We anticipate the emergence of a new generation of application-centric control planes that will implement a canonical set of operational workflows for data services. An example of things to come is Amazon’s Relational Database Service (RDS). It has enabled thousands of organizations to consume database as a service, while allowing AWS to manage thousands of database instances through an efficient unified operational model. Enterprises will aim for similar operational efficiencies for data services they offer in-house or when their IT infrastructure spans multiple clouds.

On one hand, the control plane will orchestrate data service deployment and setup. It will also implement resource provisioning, configuration workflows (e.g., storage expansion), and software lifecycle management. A combination of virtualization and container orchestration will be used to implement these workflows.

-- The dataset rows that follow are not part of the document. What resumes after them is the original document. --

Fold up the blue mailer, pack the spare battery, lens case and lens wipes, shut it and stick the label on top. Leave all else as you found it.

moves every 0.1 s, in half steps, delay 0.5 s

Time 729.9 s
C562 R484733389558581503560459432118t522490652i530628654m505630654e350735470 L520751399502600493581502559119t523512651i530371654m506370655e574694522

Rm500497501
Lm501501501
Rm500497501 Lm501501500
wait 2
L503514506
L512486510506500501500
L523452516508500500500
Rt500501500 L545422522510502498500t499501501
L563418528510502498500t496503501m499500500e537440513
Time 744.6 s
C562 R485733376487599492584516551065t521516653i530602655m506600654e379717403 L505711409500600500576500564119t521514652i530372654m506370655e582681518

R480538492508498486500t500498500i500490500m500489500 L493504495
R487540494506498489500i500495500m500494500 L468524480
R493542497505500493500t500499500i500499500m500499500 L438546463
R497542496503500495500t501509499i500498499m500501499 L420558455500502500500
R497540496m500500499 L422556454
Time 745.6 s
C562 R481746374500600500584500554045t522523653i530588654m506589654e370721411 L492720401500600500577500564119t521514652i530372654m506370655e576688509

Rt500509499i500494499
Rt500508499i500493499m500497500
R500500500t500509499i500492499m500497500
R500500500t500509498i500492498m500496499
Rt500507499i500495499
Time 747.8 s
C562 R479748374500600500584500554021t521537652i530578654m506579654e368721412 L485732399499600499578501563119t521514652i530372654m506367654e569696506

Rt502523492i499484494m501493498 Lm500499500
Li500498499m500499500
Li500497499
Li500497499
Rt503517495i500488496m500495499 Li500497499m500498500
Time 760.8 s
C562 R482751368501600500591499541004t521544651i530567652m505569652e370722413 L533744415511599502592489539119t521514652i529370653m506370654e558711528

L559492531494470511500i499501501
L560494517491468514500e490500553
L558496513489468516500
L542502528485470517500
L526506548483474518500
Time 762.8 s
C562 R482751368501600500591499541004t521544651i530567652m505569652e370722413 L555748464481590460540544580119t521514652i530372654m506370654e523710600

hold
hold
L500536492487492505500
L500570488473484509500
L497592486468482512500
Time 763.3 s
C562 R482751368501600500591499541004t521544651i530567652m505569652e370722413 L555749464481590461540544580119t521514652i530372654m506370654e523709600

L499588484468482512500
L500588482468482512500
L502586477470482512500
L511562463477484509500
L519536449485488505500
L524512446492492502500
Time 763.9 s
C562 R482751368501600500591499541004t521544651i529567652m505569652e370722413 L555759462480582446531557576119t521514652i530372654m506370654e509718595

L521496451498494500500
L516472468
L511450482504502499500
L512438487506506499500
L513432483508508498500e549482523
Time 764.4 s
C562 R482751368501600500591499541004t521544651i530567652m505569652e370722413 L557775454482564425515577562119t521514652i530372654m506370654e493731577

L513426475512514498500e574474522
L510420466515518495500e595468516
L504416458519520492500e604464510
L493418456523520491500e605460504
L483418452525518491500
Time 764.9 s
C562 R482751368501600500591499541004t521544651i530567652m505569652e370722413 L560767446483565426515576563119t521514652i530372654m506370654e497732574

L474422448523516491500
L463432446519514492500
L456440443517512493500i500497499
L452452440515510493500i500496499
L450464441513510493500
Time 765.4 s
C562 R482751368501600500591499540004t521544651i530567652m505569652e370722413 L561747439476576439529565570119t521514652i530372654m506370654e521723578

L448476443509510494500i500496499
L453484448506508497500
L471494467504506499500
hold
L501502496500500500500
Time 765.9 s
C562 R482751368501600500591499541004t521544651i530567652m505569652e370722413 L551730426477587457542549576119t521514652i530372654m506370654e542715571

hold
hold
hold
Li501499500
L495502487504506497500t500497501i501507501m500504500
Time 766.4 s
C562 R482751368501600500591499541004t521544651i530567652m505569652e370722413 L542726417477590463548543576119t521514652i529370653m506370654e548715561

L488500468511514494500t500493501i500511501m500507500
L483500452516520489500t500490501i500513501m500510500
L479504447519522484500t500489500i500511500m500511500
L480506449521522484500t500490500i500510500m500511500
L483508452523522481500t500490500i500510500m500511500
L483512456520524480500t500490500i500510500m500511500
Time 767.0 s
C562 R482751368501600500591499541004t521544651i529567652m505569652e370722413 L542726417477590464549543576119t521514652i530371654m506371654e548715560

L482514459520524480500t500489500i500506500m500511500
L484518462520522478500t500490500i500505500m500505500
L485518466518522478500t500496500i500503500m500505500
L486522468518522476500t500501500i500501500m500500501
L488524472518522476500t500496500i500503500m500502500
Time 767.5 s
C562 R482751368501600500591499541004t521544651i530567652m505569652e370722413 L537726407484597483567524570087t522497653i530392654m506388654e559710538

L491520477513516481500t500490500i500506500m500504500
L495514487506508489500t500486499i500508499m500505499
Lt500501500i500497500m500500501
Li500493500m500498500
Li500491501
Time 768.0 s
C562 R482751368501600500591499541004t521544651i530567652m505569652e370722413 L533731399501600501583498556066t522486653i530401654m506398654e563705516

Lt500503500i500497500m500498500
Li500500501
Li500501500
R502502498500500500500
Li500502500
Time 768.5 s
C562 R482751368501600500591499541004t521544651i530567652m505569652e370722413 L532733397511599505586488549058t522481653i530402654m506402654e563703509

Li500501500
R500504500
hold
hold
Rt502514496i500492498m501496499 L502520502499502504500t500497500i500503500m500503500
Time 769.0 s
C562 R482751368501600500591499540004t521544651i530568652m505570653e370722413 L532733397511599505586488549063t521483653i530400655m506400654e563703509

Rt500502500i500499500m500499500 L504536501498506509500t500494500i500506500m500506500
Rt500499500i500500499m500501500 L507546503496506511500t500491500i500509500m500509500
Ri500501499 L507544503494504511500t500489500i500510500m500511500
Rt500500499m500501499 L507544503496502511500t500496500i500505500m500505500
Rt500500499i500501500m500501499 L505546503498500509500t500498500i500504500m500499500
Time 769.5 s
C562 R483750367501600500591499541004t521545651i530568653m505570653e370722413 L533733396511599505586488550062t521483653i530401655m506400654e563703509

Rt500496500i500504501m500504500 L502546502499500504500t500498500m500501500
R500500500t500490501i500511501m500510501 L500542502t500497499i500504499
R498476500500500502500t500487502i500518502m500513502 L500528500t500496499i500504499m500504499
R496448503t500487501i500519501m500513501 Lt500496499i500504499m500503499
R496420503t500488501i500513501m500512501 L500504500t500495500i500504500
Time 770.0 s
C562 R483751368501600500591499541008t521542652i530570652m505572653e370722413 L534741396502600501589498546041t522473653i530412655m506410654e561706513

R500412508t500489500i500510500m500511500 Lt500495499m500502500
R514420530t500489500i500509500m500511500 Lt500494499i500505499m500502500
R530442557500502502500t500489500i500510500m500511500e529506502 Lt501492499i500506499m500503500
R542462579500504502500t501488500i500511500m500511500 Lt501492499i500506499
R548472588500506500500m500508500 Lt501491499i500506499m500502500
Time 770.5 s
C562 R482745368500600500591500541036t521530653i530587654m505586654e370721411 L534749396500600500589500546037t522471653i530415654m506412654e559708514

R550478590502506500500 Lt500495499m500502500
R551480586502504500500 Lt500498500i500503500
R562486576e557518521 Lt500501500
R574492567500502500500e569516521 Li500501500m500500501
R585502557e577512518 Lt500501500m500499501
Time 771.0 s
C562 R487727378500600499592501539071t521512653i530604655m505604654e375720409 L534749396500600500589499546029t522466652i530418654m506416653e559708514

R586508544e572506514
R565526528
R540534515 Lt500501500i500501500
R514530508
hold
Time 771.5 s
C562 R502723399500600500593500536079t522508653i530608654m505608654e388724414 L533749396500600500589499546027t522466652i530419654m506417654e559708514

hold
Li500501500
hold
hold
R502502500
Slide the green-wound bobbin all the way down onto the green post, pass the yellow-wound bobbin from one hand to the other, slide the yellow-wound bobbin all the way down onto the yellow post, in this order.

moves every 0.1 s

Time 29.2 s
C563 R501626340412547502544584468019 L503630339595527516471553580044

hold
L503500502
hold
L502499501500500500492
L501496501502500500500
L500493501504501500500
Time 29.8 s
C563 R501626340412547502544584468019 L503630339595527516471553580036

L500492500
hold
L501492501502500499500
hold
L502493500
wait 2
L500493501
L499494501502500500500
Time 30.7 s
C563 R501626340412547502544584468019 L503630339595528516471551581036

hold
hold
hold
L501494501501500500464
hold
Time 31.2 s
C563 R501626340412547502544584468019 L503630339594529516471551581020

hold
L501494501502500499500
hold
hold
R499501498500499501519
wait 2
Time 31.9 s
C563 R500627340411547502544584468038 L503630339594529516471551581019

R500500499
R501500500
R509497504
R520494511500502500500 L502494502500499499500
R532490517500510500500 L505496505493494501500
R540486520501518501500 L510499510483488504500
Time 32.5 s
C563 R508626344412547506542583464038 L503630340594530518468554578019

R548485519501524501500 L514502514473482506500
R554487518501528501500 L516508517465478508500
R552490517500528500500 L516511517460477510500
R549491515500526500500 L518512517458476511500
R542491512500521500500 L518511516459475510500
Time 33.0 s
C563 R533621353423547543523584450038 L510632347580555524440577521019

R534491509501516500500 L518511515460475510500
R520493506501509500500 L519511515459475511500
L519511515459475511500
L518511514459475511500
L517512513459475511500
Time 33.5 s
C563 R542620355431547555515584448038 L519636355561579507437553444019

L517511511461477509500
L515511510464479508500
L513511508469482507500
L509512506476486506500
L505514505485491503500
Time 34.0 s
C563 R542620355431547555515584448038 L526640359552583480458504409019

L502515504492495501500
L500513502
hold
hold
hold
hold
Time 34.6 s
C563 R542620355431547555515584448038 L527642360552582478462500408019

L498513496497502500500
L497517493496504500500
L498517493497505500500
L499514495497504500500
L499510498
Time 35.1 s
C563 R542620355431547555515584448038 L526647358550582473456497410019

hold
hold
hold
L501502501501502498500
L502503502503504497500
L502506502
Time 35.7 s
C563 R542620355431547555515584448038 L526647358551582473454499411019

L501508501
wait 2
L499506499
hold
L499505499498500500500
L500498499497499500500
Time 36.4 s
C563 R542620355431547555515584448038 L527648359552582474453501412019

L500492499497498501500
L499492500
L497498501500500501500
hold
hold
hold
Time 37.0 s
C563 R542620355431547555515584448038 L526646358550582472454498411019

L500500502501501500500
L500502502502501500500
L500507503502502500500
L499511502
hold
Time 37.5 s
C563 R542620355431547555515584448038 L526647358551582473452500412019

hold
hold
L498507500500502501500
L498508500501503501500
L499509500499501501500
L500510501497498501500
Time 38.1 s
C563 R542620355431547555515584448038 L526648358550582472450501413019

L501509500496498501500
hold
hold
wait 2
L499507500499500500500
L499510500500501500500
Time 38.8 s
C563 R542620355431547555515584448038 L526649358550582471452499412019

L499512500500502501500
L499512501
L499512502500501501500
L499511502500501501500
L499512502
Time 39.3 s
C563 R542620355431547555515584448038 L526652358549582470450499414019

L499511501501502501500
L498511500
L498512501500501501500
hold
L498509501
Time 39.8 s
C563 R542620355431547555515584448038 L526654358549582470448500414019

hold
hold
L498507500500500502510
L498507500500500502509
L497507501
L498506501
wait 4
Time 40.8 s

In addition, the control plane will include generic features for data protection and data copy management across cloud boundaries: snapshots, clones and data mobility. We expect that some form of application-level integration may be required to implement efficient data protection (e.g. capture an application consistent copy of a database log). Nevertheless, having a unified set of abstractions and workflows which are independent of the data service(s) deployed and decoupled from the physical storage infrastructure will result in big operational benefits. Enterprises will be able to manage their data and enforce business continuity policies despite using a multitude of storage platforms and data services across clouds.

 

In summary, the industry is pivoting from storage products for the data center to holistic data management solutions for cloud environments. At VMware, we are building on the strengths of our HCI offerings, which we are expanding into data protection and data services across private and public clouds. Our product roadmap is rapidly evolving to cover both traditional enterprise use cases and the requirements of cloud-native apps and the operational model emerging with them (DevOps).